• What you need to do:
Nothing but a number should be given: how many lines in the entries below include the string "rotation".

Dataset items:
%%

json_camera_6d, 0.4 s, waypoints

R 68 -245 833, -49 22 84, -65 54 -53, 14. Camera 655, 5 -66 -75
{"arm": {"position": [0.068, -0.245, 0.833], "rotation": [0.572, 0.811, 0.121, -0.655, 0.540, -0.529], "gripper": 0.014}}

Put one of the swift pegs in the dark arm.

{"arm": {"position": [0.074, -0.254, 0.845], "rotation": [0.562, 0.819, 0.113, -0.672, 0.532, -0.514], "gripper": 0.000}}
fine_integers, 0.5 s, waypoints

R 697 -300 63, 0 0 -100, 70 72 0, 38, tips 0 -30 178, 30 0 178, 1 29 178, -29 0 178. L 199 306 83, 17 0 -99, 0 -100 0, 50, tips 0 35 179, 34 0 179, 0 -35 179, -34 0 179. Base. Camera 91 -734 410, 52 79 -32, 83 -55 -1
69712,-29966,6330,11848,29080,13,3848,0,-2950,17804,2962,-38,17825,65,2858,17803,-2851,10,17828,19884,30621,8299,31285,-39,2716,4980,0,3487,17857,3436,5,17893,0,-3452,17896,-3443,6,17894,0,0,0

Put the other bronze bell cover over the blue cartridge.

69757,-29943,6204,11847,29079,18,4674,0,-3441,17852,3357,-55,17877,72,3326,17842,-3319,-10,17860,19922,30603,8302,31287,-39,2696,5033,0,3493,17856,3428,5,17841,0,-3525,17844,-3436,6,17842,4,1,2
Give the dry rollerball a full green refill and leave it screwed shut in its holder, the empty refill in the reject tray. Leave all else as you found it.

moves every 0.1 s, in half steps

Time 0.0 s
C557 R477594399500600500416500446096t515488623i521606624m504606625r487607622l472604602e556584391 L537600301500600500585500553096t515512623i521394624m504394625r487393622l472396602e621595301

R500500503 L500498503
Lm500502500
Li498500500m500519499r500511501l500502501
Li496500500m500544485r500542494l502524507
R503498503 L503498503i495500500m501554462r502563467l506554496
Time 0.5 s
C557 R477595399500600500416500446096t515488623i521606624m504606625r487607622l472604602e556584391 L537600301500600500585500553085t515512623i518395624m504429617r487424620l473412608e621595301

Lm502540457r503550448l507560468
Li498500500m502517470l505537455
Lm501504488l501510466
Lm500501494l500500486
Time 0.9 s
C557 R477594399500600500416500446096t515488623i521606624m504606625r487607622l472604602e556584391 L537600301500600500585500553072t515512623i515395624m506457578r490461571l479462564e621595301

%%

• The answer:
2